Cant remember where I found the document.

Robert Adam Gilmour, Friday, 14 November 2014 21:16 (nine years ago) link

UK or US or other?

Junior Dadaismus (James Redd and the Blecchs), Friday, 14 November 2014 21:39 (nine years ago) link

Probably UK

Robert Adam Gilmour, Friday, 14 November 2014 22:02 (nine years ago) link

Considerably fewer in US

Junior Dadaismus (James Redd and the Blecchs), Friday, 14 November 2014 22:12 (nine years ago) link

Mark Sinker makes some connections (for inst., between Gothic and Futurist lit) new to me, after viewing the National Gallery's William Morris exhibition: http://dubdobdee.co.uk/2014/11/02/the-wood-beyond-the-world-or-this-bus-has-a-new-destination/

dow, Sunday, 16 November 2014 14:51 (nine years ago) link

Thanks.
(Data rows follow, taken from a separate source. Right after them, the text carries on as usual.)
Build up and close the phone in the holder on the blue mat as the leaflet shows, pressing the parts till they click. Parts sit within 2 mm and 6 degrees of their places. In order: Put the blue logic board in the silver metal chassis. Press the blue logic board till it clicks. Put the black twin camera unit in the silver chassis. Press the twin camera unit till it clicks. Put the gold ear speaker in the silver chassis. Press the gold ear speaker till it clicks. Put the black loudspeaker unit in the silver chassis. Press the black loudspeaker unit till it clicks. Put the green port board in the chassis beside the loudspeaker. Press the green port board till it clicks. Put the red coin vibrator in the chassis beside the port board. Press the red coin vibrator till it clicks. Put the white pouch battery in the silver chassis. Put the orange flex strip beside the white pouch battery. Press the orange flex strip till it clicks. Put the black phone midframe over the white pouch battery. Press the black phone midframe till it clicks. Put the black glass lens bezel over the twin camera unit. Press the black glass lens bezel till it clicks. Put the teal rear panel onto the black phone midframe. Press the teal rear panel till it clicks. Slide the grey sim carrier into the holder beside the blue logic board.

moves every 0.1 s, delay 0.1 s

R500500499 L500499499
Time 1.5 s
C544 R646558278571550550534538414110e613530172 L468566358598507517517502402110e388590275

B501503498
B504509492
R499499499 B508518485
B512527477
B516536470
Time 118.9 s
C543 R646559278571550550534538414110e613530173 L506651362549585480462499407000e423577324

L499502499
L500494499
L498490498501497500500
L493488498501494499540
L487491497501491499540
Surely the friend mentioned there is an ILB poster.

Junior Dadaismus (James Redd and the Blecchs), Sunday, 16 November 2014 14:59 (nine years ago) link

RMDE at that this thread title too, as well as the terrible screenname I had at the time. Don't know why I did it. I guess the door dilated and I just had to go through it.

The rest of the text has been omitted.